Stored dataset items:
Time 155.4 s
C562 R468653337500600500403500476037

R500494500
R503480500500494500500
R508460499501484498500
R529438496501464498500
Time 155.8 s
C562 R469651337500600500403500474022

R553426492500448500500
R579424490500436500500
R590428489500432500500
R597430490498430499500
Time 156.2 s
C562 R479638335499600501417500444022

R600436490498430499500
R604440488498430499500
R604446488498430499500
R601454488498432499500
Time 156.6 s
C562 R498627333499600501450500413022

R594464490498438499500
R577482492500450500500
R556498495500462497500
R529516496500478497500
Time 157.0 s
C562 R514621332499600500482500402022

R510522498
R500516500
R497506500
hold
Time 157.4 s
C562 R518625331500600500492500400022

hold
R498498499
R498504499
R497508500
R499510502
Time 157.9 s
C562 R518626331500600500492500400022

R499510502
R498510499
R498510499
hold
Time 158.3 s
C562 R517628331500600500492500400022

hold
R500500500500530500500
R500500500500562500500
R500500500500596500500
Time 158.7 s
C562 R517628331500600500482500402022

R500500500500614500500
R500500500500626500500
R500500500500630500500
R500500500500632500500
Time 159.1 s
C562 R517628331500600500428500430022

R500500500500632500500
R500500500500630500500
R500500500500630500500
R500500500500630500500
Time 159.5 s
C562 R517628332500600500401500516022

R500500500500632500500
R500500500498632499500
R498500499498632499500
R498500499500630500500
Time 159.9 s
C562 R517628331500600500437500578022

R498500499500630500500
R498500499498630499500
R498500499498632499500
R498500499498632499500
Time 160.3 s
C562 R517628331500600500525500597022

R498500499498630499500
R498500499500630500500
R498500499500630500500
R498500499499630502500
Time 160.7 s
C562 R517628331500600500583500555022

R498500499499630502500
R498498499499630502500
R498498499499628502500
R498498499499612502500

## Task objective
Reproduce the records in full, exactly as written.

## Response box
Time 155.4 s
C562 R468653337500600500403500476037

R500494500
R503480500500494500500
R508460499501484498500
R529438496501464498500
Time 155.8 s
C562 R469651337500600500403500474022

R553426492500448500500
R579424490500436500500
R590428489500432500500
R597430490498430499500
Time 156.2 s
C562 R479638335499600501417500444022

R600436490498430499500
R604440488498430499500
R604446488498430499500
R601454488498432499500
Time 156.6 s
C562 R498627333499600501450500413022

R594464490498438499500
R577482492500450500500
R556498495500462497500
R529516496500478497500
Time 157.0 s
C562 R514621332499600500482500402022

R510522498
R500516500
R497506500
hold
Time 157.4 s
C562 R518625331500600500492500400022

hold
R498498499
R498504499
R497508500
R499510502
Time 157.9 s
C562 R518626331500600500492500400022

R499510502
R498510499
R498510499
hold
Time 158.3 s
C562 R517628331500600500492500400022

hold
R500500500500530500500
R500500500500562500500
R500500500500596500500
Time 158.7 s
C562 R517628331500600500482500402022

R500500500500614500500
R500500500500626500500
R500500500500630500500
R500500500500632500500
Time 159.1 s
C562 R517628331500600500428500430022

R500500500500632500500
R500500500500630500500
R500500500500630500500
R500500500500630500500
Time 159.5 s
C562 R517628332500600500401500516022

R500500500500632500500
R500500500498632499500
R498500499498632499500
R498500499500630500500
Time 159.9 s
C562 R517628331500600500437500578022

R498500499500630500500
R498500499498630499500
R498500499498632499500
R498500499498632499500
Time 160.3 s
C562 R517628331500600500525500597022

R498500499498630499500
R498500499500630500500
R498500499500630500500
R498500499499630502500
Time 160.7 s
C562 R517628331500600500583500555022

R498500499499630502500
R498498499499630502500
R498498499499628502500
R498498499499612502500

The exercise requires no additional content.